The McCluskeys filed a separate lawsuit in federal court last June.

Lauren McCluskey, 21, was fatally shot outside her campus dorm on Oct. 22, 2018, by Melvin Rowland, a 37-year-old registered sex offender on parole whom she had briefly dated. He died by suicide hours later.

The U. student had contacted campus police several times in the weeks before her death to report harassment — and his threats to release compromising photos of her — after ending their relationship on Oct. 9. Many of those concerns were not taken seriously, independent investigators found.

The lawsuit filed Monday in 3rd District Court alleges a pattern of discrimination and dismissiveness among university officials led to her death.

They ignored her requests for help, the McCluskeys allege, based on gender stereotypes and indifference to “the risks that women experience when they are suffering from domestic violence,” the lawsuit states.

The school was negligent when it did not respond in a “timely manner” to her complaints and did not investigate the allegations against Rowland, including by not checking his parole status or banning him from campus, the complaint continues.

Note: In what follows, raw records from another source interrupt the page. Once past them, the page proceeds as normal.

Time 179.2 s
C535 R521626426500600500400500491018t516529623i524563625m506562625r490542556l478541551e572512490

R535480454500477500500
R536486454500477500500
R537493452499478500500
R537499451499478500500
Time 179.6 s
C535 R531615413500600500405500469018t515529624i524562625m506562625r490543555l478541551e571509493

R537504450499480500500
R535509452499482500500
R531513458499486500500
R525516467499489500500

“Lauren’s complaints were treated dismissively because of the University’s practice and policy of ignoring and disbelieving women, deliberate indifference to domestic violence that disproportionately affects women, its failure to competently investigate her complaints and those of others and its failure to protect her based on outdated, dangerous, and misogynistic attitudes toward women,” it continues.

Her parents are seeking $56 million in damages as part of the lawsuit, which names the Department of Housing and Residential Education, the University Department of Public Safety and former University of Utah Police Chief Dale Brophy, among others.

The university has asked a judge to dismiss the McCluskeys’ federal complaint, arguing that Lauren’s killer wasn’t a school employee or student and had no connection to the university, so it is not responsible for his actions. The McCluskeys agreed to engage in mediation talks with the U. aimed at a settlement but said last month that those conversations with were ultimately “unsuccessful.”